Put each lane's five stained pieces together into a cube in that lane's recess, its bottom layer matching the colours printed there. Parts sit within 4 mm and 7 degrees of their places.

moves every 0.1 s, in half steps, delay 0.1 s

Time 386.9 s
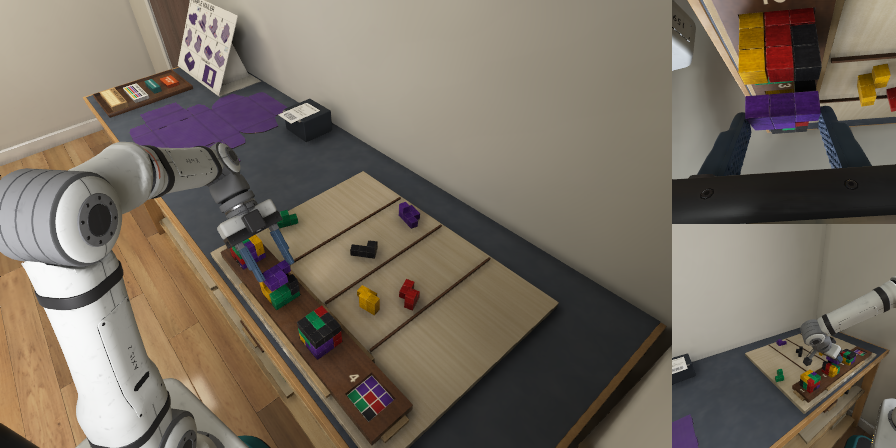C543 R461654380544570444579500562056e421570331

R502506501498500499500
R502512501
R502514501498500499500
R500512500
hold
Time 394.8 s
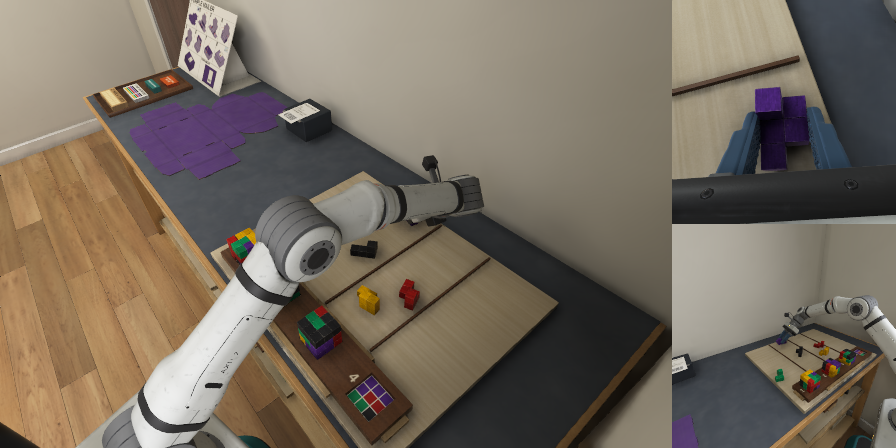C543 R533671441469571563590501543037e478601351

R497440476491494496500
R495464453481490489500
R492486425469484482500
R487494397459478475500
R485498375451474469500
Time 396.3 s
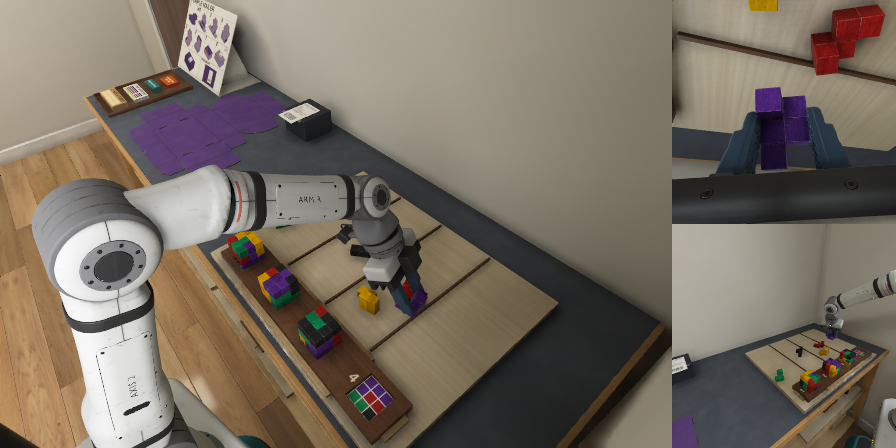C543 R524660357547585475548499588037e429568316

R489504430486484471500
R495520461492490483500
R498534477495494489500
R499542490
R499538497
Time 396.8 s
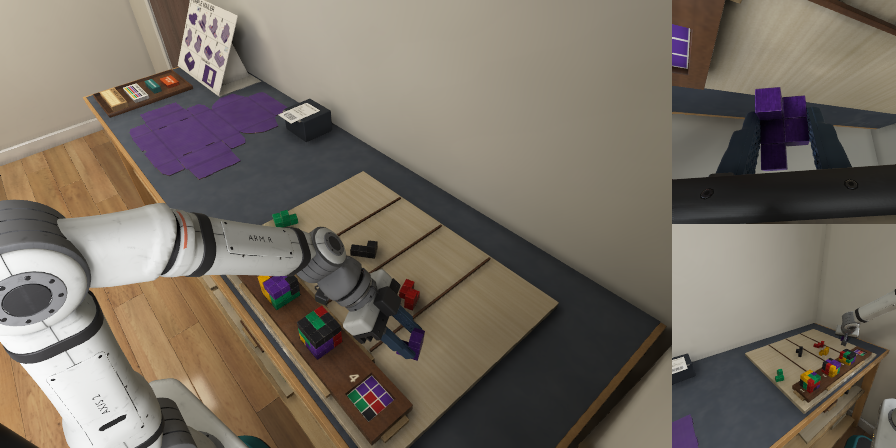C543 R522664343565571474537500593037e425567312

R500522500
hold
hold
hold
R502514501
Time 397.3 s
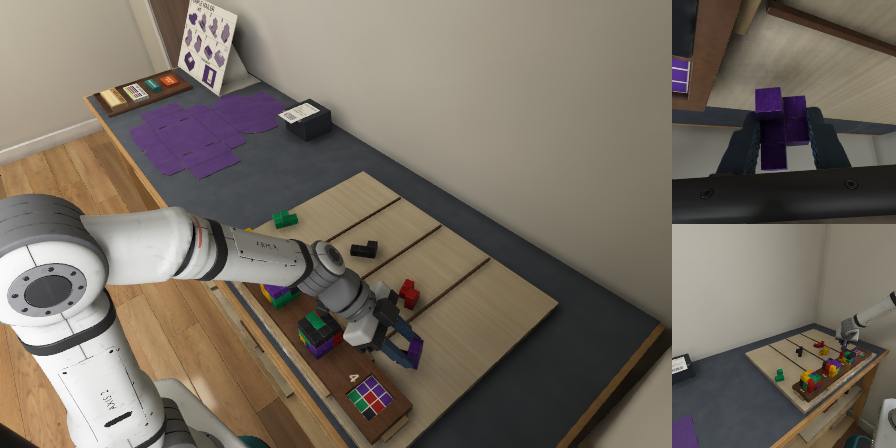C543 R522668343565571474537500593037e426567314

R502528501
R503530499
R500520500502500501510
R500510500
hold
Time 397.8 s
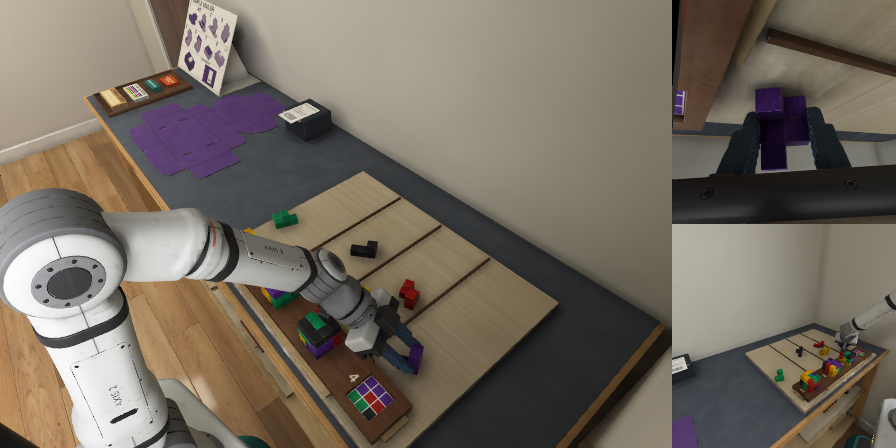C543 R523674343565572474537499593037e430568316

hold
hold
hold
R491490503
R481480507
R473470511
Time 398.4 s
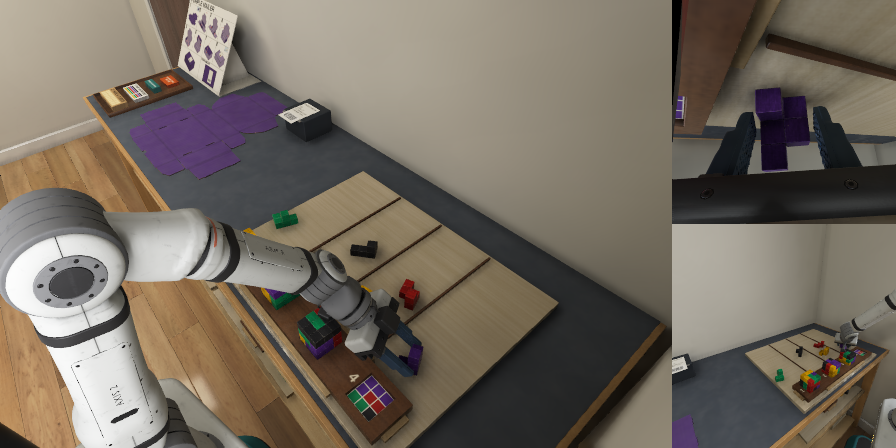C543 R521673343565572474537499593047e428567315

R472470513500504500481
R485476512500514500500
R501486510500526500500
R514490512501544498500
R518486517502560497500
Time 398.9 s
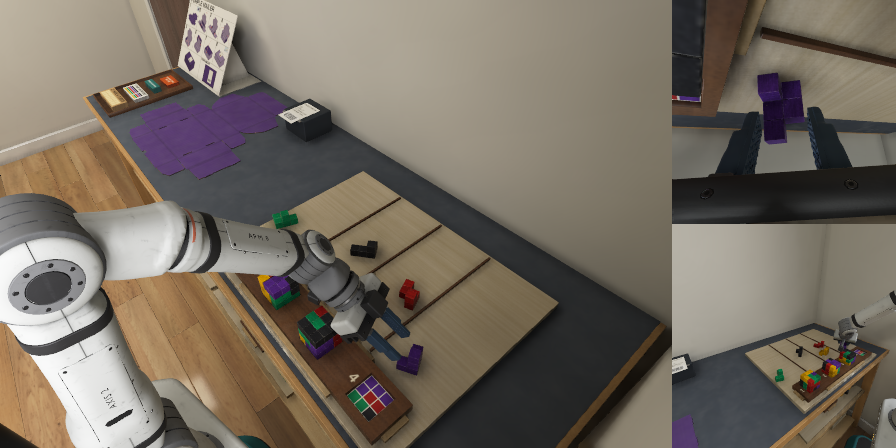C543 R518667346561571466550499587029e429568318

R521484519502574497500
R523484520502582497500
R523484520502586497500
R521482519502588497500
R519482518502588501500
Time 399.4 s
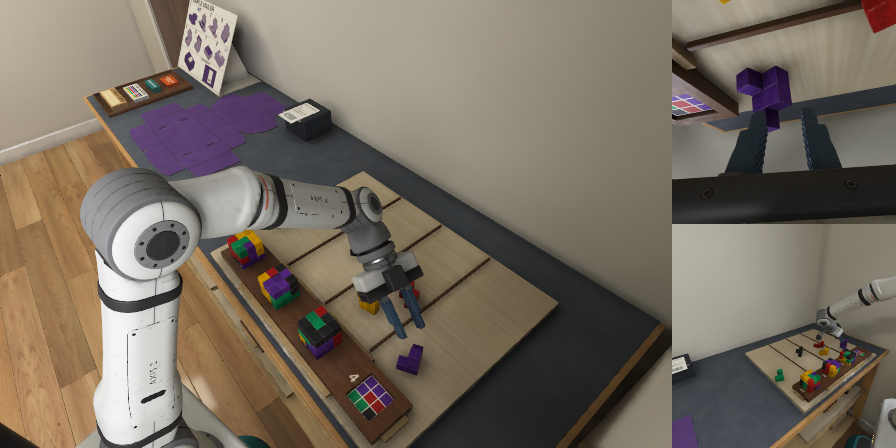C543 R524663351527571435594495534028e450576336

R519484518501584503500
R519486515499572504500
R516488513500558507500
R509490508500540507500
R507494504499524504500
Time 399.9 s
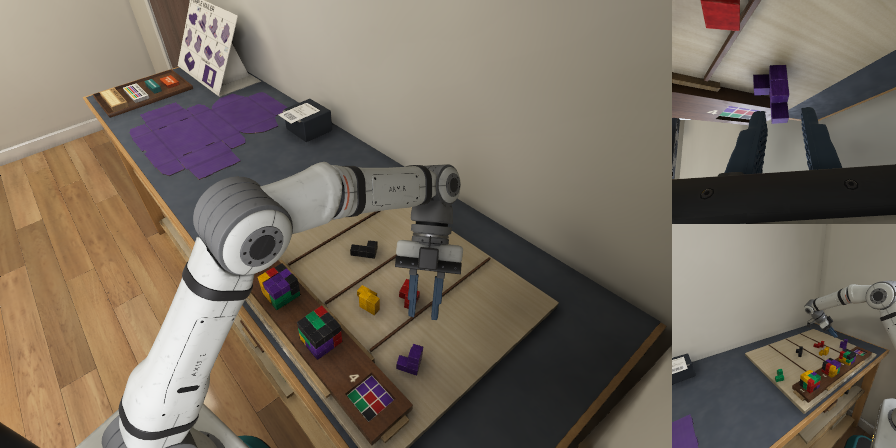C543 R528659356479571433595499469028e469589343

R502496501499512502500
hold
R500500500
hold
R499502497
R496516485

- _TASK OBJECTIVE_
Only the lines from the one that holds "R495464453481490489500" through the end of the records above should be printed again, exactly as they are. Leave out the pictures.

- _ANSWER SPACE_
R495464453481490489500
R492486425469484482500
R487494397459478475500
R485498375451474469500
Time 396.3 s
C543 R524660357547585475548499588037e429568316

R489504430486484471500
R495520461492490483500
R498534477495494489500
R499542490
R499538497
Time 396.8 s
C543 R522664343565571474537500593037e425567312

R500522500
hold
hold
hold
R502514501
Time 397.3 s
C543 R522668343565571474537500593037e426567314

R502528501
R503530499
R500520500502500501510
R500510500
hold
Time 397.8 s
C543 R523674343565572474537499593037e430568316

hold
hold
hold
R491490503
R481480507
R473470511
Time 398.4 s
C543 R521673343565572474537499593047e428567315

R472470513500504500481
R485476512500514500500
R501486510500526500500
R514490512501544498500
R518486517502560497500
Time 398.9 s
C543 R518667346561571466550499587029e429568318

R521484519502574497500
R523484520502582497500
R523484520502586497500
R521482519502588497500
R519482518502588501500
Time 399.4 s
C543 R524663351527571435594495534028e450576336

R519484518501584503500
R519486515499572504500
R516488513500558507500
R509490508500540507500
R507494504499524504500
Time 399.9 s
C543 R528659356479571433595499469028e469589343

R502496501499512502500
hold
R500500500
hold
R499502497
R496516485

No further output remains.